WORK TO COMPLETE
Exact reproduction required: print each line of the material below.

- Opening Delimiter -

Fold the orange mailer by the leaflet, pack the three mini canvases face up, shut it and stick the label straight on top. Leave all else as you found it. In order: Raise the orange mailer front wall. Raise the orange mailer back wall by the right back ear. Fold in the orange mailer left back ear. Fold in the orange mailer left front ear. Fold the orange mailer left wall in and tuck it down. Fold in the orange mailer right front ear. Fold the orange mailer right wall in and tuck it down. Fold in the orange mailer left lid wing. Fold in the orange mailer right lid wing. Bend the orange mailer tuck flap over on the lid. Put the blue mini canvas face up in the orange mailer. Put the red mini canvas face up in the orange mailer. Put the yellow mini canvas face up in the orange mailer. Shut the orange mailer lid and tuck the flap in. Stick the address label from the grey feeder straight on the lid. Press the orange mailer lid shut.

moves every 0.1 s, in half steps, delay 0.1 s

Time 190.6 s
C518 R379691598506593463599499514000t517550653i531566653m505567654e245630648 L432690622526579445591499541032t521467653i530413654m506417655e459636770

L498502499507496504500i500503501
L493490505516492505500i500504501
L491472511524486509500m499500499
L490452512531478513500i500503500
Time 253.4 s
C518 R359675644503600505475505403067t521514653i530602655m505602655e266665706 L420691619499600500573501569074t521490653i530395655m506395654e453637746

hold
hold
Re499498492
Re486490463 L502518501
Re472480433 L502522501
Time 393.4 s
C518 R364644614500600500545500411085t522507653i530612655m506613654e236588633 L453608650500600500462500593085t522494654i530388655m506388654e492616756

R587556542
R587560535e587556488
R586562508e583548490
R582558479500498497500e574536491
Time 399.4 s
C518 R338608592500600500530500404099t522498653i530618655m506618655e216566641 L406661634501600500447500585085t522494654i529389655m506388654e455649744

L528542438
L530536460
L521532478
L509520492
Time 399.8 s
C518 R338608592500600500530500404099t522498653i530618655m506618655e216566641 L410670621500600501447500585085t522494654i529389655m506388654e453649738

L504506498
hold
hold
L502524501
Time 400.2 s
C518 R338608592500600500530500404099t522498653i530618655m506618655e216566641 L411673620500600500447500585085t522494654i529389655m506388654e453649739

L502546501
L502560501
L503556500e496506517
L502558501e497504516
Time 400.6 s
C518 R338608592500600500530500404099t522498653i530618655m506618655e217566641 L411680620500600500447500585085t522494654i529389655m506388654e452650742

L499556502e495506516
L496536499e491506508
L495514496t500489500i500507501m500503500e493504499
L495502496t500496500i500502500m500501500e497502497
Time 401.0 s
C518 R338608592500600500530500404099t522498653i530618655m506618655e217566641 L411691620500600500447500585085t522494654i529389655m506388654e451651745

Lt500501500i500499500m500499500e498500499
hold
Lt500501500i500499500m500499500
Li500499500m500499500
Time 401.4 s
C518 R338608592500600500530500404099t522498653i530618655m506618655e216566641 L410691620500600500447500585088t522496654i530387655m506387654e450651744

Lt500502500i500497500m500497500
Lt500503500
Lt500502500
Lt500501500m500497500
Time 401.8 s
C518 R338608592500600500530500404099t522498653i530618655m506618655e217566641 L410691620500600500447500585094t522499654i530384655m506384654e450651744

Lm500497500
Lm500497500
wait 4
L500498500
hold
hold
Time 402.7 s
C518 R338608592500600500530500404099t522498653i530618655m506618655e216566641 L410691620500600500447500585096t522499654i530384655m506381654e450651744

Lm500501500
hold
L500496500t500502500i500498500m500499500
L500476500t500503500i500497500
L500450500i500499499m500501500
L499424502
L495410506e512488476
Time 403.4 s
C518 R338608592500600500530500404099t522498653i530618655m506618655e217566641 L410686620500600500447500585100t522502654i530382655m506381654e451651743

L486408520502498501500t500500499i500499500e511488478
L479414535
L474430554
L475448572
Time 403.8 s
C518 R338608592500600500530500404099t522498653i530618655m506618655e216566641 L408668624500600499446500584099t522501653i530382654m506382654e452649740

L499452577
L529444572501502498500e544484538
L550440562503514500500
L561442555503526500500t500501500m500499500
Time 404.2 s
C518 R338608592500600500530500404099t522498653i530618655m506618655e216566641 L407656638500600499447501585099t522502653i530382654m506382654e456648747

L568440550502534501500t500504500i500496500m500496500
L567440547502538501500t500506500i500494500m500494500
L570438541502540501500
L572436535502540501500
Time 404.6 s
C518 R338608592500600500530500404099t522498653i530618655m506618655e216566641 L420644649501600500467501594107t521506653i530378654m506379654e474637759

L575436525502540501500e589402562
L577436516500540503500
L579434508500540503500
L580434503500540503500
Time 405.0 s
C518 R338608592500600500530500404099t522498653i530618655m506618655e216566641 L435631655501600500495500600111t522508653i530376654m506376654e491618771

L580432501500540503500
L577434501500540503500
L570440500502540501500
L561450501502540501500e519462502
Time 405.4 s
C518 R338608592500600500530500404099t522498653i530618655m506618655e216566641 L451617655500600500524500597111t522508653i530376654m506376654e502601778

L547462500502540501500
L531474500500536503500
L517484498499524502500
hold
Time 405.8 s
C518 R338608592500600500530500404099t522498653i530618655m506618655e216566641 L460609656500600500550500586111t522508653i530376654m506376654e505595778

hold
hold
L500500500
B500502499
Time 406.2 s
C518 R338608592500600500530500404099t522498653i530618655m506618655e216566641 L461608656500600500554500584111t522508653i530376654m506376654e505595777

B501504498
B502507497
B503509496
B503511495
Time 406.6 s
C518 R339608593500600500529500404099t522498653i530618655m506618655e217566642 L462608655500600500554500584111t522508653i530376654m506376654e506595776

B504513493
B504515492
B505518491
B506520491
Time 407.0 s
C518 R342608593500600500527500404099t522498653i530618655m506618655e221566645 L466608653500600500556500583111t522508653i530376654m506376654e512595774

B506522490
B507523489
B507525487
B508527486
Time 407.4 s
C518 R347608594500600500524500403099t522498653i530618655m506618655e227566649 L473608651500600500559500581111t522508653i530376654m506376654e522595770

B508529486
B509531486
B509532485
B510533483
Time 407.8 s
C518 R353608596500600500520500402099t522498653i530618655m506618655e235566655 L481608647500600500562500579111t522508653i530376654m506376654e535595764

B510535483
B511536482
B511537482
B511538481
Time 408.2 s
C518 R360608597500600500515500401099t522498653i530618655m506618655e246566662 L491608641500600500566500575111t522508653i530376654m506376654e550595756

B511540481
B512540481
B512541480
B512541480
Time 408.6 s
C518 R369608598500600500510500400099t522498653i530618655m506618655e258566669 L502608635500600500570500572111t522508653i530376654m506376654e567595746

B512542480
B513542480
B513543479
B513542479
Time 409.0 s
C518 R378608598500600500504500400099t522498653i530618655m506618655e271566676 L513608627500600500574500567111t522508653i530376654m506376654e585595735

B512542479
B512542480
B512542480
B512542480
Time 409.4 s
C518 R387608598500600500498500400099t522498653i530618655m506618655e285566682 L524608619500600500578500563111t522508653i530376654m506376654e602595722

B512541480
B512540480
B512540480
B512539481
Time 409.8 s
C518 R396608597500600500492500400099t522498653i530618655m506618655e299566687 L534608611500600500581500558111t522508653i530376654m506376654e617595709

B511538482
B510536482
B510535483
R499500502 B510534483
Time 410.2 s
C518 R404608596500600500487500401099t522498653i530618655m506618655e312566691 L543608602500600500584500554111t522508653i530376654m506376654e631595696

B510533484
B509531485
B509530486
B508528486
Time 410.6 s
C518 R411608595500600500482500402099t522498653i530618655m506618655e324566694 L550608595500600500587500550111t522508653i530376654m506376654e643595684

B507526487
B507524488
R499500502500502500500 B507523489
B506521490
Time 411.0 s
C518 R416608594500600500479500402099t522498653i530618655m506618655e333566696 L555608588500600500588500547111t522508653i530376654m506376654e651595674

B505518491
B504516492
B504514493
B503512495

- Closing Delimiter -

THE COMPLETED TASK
Fold the orange mailer by the leaflet, pack the three mini canvases face up, shut it and stick the label straight on top. Leave all else as you found it. In order: Raise the orange mailer front wall. Raise the orange mailer back wall by the right back ear. Fold in the orange mailer left back ear. Fold in the orange mailer left front ear. Fold the orange mailer left wall in and tuck it down. Fold in the orange mailer right front ear. Fold the orange mailer right wall in and tuck it down. Fold in the orange mailer left lid wing. Fold in the orange mailer right lid wing. Bend the orange mailer tuck flap over on the lid. Put the blue mini canvas face up in the orange mailer. Put the red mini canvas face up in the orange mailer. Put the yellow mini canvas face up in the orange mailer. Shut the orange mailer lid and tuck the flap in. Stick the address label from the grey feeder straight on the lid. Press the orange mailer lid shut.

moves every 0.1 s, in half steps, delay 0.1 s

Time 190.6 s
C518 R379691598506593463599499514000t517550653i531566653m505567654e245630648 L432690622526579445591499541032t521467653i530413654m506417655e459636770

L498502499507496504500i500503501
L493490505516492505500i500504501
L491472511524486509500m499500499
L490452512531478513500i500503500
Time 253.4 s
C518 R359675644503600505475505403067t521514653i530602655m505602655e266665706 L420691619499600500573501569074t521490653i530395655m506395654e453637746

hold
hold
Re499498492
Re486490463 L502518501
Re472480433 L502522501
Time 393.4 s
C518 R364644614500600500545500411085t522507653i530612655m506613654e236588633 L453608650500600500462500593085t522494654i530388655m506388654e492616756

R587556542
R587560535e587556488
R586562508e583548490
R582558479500498497500e574536491
Time 399.4 s
C518 R338608592500600500530500404099t522498653i530618655m506618655e216566641 L406661634501600500447500585085t522494654i529389655m506388654e455649744

L528542438
L530536460
L521532478
L509520492
Time 399.8 s
C518 R338608592500600500530500404099t522498653i530618655m506618655e216566641 L410670621500600501447500585085t522494654i529389655m506388654e453649738

L504506498
hold
hold
L502524501
Time 400.2 s
C518 R338608592500600500530500404099t522498653i530618655m506618655e216566641 L411673620500600500447500585085t522494654i529389655m506388654e453649739

L502546501
L502560501
L503556500e496506517
L502558501e497504516
Time 400.6 s
C518 R338608592500600500530500404099t522498653i530618655m506618655e217566641 L411680620500600500447500585085t522494654i529389655m506388654e452650742

L499556502e495506516
L496536499e491506508
L495514496t500489500i500507501m500503500e493504499
L495502496t500496500i500502500m500501500e497502497
Time 401.0 s
C518 R338608592500600500530500404099t522498653i530618655m506618655e217566641 L411691620500600500447500585085t522494654i529389655m506388654e451651745

Lt500501500i500499500m500499500e498500499
hold
Lt500501500i500499500m500499500
Li500499500m500499500
Time 401.4 s
C518 R338608592500600500530500404099t522498653i530618655m506618655e216566641 L410691620500600500447500585088t522496654i530387655m506387654e450651744

Lt500502500i500497500m500497500
Lt500503500
Lt500502500
Lt500501500m500497500
Time 401.8 s
C518 R338608592500600500530500404099t522498653i530618655m506618655e217566641 L410691620500600500447500585094t522499654i530384655m506384654e450651744

Lm500497500
Lm500497500
wait 4
L500498500
hold
hold
Time 402.7 s
C518 R338608592500600500530500404099t522498653i530618655m506618655e216566641 L410691620500600500447500585096t522499654i530384655m506381654e450651744

Lm500501500
hold
L500496500t500502500i500498500m500499500
L500476500t500503500i500497500
L500450500i500499499m500501500
L499424502
L495410506e512488476
Time 403.4 s
C518 R338608592500600500530500404099t522498653i530618655m506618655e217566641 L410686620500600500447500585100t522502654i530382655m506381654e451651743

L486408520502498501500t500500499i500499500e511488478
L479414535
L474430554
L475448572
Time 403.8 s
C518 R338608592500600500530500404099t522498653i530618655m506618655e216566641 L408668624500600499446500584099t522501653i530382654m506382654e452649740

L499452577
L529444572501502498500e544484538
L550440562503514500500
L561442555503526500500t500501500m500499500
Time 404.2 s
C518 R338608592500600500530500404099t522498653i530618655m506618655e216566641 L407656638500600499447501585099t522502653i530382654m506382654e456648747

L568440550502534501500t500504500i500496500m500496500
L567440547502538501500t500506500i500494500m500494500
L570438541502540501500
L572436535502540501500
Time 404.6 s
C518 R338608592500600500530500404099t522498653i530618655m506618655e216566641 L420644649501600500467501594107t521506653i530378654m506379654e474637759

L575436525502540501500e589402562
L577436516500540503500
L579434508500540503500
L580434503500540503500
Time 405.0 s
C518 R338608592500600500530500404099t522498653i530618655m506618655e216566641 L435631655501600500495500600111t522508653i530376654m506376654e491618771

L580432501500540503500
L577434501500540503500
L570440500502540501500
L561450501502540501500e519462502
Time 405.4 s
C518 R338608592500600500530500404099t522498653i530618655m506618655e216566641 L451617655500600500524500597111t522508653i530376654m506376654e502601778

L547462500502540501500
L531474500500536503500
L517484498499524502500
hold
Time 405.8 s
C518 R338608592500600500530500404099t522498653i530618655m506618655e216566641 L460609656500600500550500586111t522508653i530376654m506376654e505595778

hold
hold
L500500500
B500502499
Time 406.2 s
C518 R338608592500600500530500404099t522498653i530618655m506618655e216566641 L461608656500600500554500584111t522508653i530376654m506376654e505595777

B501504498
B502507497
B503509496
B503511495
Time 406.6 s
C518 R339608593500600500529500404099t522498653i530618655m506618655e217566642 L462608655500600500554500584111t522508653i530376654m506376654e506595776

B504513493
B504515492
B505518491
B506520491
Time 407.0 s
C518 R342608593500600500527500404099t522498653i530618655m506618655e221566645 L466608653500600500556500583111t522508653i530376654m506376654e512595774

B506522490
B507523489
B507525487
B508527486
Time 407.4 s
C518 R347608594500600500524500403099t522498653i530618655m506618655e227566649 L473608651500600500559500581111t522508653i530376654m506376654e522595770

B508529486
B509531486
B509532485
B510533483
Time 407.8 s
C518 R353608596500600500520500402099t522498653i530618655m506618655e235566655 L481608647500600500562500579111t522508653i530376654m506376654e535595764

B510535483
B511536482
B511537482
B511538481
Time 408.2 s
C518 R360608597500600500515500401099t522498653i530618655m506618655e246566662 L491608641500600500566500575111t522508653i530376654m506376654e550595756

B511540481
B512540481
B512541480
B512541480
Time 408.6 s
C518 R369608598500600500510500400099t522498653i530618655m506618655e258566669 L502608635500600500570500572111t522508653i530376654m506376654e567595746

B512542480
B513542480
B513543479
B513542479
Time 409.0 s
C518 R378608598500600500504500400099t522498653i530618655m506618655e271566676 L513608627500600500574500567111t522508653i530376654m506376654e585595735

B512542479
B512542480
B512542480
B512542480
Time 409.4 s
C518 R387608598500600500498500400099t522498653i530618655m506618655e285566682 L524608619500600500578500563111t522508653i530376654m506376654e602595722

B512541480
B512540480
B512540480
B512539481
Time 409.8 s
C518 R396608597500600500492500400099t522498653i530618655m506618655e299566687 L534608611500600500581500558111t522508653i530376654m506376654e617595709

B511538482
B510536482
B510535483
R499500502 B510534483
Time 410.2 s
C518 R404608596500600500487500401099t522498653i530618655m506618655e312566691 L543608602500600500584500554111t522508653i530376654m506376654e631595696

B510533484
B509531485
B509530486
B508528486
Time 410.6 s
C518 R411608595500600500482500402099t522498653i530618655m506618655e324566694 L550608595500600500587500550111t522508653i530376654m506376654e643595684

B507526487
B507524488
R499500502500502500500 B507523489
B506521490
Time 411.0 s
C518 R416608594500600500479500402099t522498653i530618655m506618655e333566696 L555608588500600500588500547111t522508653i530376654m506376654e651595674

B505518491
B504516492
B504514493
B503512495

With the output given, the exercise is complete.